Today’s blog post is by Intelligent Management team member Dr. Giovanni Siepe, a theoretical physicist by training and an expert in statistical methods for management.
The scientific community is still looking for confirmation of a seemingly revolutionary scientific discovery: neutrinos travel at a speed faster than light. An experiment was conducted where neutrinos were “shot” from the CERN laboratories, in Switzerland, toward the Gran Sasso laboratories, in Italy, where sophisticated instruments intercepted their “flight”. The measurements have shown that neutrinos covered the distance, 730 Km, in a time that is 60 nanoseconds less than the time the light would have taken to cover it.
The question we pose here is: is this innovation?

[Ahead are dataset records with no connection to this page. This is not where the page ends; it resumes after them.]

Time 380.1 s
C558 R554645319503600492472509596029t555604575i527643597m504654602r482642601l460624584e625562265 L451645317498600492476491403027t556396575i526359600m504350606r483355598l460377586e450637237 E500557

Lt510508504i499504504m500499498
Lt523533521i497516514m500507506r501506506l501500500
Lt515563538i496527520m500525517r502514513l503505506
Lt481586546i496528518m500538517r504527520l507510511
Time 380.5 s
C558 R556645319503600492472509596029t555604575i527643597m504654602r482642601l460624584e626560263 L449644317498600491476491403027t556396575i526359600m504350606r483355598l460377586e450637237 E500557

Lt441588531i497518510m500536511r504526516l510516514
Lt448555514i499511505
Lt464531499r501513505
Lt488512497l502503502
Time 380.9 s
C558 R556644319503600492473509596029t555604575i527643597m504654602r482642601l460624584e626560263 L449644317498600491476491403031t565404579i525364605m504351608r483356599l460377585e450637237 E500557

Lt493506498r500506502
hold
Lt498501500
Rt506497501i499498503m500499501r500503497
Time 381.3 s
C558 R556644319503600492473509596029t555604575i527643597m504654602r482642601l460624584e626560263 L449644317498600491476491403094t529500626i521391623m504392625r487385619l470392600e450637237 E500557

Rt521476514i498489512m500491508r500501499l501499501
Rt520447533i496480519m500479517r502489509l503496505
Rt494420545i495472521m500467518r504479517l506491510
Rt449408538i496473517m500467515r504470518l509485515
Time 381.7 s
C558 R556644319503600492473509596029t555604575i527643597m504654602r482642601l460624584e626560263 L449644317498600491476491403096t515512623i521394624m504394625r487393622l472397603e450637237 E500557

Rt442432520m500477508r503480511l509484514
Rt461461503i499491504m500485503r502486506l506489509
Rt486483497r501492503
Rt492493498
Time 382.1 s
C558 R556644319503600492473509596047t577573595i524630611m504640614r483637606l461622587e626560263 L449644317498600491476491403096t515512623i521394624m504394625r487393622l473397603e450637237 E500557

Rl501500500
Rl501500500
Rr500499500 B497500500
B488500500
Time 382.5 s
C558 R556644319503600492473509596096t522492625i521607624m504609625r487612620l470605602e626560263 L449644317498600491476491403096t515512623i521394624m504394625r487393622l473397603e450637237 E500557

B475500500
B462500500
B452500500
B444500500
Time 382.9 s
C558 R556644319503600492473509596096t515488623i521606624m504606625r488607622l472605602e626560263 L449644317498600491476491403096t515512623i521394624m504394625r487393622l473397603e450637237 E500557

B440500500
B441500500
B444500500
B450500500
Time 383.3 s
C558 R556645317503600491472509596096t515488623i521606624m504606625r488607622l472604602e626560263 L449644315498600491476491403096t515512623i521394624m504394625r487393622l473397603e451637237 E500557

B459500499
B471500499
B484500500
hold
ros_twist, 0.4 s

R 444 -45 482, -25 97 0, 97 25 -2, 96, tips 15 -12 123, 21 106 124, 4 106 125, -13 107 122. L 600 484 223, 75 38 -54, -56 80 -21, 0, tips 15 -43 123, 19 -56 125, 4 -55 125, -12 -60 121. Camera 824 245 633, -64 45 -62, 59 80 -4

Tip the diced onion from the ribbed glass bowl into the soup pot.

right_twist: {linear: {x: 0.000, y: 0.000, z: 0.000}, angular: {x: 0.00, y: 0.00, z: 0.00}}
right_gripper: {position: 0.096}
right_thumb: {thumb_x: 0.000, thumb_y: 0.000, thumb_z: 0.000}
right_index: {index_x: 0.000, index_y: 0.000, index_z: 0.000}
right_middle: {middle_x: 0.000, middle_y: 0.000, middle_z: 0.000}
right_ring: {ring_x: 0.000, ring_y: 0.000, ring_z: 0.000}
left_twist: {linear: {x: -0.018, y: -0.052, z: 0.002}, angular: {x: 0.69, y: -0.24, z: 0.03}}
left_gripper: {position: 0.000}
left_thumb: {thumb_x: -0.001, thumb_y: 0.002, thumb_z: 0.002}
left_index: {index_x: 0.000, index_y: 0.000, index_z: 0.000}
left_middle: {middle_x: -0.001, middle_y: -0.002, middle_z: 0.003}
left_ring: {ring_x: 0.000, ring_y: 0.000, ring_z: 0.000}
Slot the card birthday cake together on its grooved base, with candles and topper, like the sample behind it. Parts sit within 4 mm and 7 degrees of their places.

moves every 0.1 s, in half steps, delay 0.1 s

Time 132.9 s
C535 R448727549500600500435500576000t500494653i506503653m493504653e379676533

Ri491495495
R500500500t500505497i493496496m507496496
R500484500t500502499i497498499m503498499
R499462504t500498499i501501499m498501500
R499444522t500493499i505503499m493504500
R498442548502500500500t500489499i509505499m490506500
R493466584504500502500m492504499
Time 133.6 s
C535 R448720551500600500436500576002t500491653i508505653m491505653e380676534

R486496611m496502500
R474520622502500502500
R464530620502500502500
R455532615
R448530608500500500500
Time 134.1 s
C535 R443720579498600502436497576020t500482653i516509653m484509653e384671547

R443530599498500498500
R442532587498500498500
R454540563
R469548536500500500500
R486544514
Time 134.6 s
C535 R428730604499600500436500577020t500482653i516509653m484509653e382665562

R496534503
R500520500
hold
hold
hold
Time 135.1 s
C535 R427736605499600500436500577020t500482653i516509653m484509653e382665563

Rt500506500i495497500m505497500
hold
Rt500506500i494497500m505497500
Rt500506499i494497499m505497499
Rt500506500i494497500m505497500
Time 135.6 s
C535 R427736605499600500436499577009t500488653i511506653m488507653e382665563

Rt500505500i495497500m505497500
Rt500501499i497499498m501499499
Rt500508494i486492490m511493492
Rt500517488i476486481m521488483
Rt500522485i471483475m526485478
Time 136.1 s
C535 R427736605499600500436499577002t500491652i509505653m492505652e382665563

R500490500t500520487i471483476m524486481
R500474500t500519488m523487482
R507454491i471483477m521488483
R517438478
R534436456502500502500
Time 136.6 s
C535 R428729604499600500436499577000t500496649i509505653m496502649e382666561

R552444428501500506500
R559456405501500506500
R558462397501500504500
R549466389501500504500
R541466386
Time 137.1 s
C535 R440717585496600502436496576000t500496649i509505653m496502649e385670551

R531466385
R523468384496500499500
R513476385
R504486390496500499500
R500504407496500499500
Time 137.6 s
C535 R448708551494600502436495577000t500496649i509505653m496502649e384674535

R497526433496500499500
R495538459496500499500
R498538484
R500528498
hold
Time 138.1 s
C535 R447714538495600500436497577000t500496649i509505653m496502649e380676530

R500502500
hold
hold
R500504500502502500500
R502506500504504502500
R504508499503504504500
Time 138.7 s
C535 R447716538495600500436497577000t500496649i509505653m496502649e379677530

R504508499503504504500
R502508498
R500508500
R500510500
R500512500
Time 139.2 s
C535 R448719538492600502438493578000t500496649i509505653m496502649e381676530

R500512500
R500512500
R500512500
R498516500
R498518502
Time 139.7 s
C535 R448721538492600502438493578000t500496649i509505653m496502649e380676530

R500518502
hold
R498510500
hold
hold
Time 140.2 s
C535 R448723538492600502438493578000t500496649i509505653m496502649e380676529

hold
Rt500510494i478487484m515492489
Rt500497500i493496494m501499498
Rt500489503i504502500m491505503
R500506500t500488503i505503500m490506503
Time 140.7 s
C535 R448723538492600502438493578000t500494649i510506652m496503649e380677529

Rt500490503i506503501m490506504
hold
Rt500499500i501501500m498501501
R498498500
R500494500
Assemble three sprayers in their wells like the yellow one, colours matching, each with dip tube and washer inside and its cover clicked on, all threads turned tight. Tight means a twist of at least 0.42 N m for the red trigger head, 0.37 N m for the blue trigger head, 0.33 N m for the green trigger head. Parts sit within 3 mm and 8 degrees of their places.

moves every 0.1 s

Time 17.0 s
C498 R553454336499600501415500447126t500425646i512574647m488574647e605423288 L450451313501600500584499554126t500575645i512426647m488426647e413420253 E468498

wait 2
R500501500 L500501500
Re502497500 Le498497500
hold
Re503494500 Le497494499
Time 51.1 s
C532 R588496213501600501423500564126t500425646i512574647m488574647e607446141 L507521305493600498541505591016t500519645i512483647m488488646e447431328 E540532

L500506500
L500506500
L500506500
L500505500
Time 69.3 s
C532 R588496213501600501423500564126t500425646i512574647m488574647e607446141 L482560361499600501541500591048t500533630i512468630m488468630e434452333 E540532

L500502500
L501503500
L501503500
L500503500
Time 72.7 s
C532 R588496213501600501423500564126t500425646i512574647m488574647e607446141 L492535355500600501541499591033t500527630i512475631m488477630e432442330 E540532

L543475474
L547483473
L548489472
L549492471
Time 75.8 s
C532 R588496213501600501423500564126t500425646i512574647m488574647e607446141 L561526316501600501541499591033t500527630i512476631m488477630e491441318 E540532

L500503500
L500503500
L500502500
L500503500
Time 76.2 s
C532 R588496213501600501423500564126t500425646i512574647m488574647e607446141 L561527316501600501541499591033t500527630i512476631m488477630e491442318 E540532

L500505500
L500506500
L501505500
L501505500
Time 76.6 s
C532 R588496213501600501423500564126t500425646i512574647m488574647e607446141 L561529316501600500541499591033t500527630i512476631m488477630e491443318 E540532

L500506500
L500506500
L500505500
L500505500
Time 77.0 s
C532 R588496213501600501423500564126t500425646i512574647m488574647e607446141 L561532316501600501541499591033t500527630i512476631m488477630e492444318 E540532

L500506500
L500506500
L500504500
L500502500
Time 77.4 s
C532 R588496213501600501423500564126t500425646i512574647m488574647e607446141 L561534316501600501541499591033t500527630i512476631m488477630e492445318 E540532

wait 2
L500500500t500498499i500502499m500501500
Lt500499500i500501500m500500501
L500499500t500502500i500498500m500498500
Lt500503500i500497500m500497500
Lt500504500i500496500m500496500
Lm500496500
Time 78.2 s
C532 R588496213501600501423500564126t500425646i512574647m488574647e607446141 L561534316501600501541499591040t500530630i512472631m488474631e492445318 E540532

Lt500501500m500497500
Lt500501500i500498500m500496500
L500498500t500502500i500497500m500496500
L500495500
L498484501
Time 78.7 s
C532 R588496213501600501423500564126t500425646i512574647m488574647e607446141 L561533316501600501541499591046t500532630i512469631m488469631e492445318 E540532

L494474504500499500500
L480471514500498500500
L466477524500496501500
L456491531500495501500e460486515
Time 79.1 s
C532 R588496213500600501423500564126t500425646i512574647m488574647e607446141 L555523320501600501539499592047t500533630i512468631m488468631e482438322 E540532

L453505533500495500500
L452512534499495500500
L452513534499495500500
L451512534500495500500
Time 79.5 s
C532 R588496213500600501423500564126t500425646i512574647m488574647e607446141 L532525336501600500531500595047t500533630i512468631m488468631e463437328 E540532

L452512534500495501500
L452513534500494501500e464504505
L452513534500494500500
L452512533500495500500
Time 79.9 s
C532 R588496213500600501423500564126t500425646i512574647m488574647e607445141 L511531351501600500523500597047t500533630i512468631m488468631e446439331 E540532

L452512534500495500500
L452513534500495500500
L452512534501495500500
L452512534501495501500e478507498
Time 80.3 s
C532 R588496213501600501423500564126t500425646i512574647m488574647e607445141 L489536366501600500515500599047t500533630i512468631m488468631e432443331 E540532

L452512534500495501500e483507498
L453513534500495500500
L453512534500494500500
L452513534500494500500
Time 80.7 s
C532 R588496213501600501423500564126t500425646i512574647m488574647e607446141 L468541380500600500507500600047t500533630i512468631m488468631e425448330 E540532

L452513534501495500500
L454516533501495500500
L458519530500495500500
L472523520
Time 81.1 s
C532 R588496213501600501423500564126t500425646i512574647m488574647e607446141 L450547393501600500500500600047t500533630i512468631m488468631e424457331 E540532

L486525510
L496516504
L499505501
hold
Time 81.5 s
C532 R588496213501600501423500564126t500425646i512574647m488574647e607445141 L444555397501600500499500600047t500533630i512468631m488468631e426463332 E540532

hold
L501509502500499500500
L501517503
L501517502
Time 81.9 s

Scientists are struggling with this one. Is it a measurement error or something really revolutionary? If revolutionary, we are faced with a profound change in the way we have come to see the universe ever since the Special and General Relativity theories developed by Albert Einstein at the beginning of the 20th century.
Let’s assume that the results of the experiment are valid. This then goes beyond innovation to total paradigm shift. We should reconsider what we think about space, time, and space-time. Inevitably, new theories and experiments would arise giving birth to new disciplines and, as a fall out, new technologies.
What if the experiment is proved wrong?
The present scientific community that is working according to “traditional” theories to get more profound insights into the universe will be able to continue their careers with something they know, presumably, better than before. What really matters is that the mere fact that the whole scientific community has been hit by this news will allow scientists to imagine new experiments and new possibilities that were previously unimaginable as a result of the work to invalidate/validate the experiment.
This is how science progresses, from negative and positive results. I’m not saying we have to launch ourselves into the pursuit of something new for the sake of it. What is important to take away from this is that from a “negative” experiment as well as from a “positive” one, we gain the possibility to make new links, develop new linkages, close some gaps, create new synapses, and thus to “innovate”.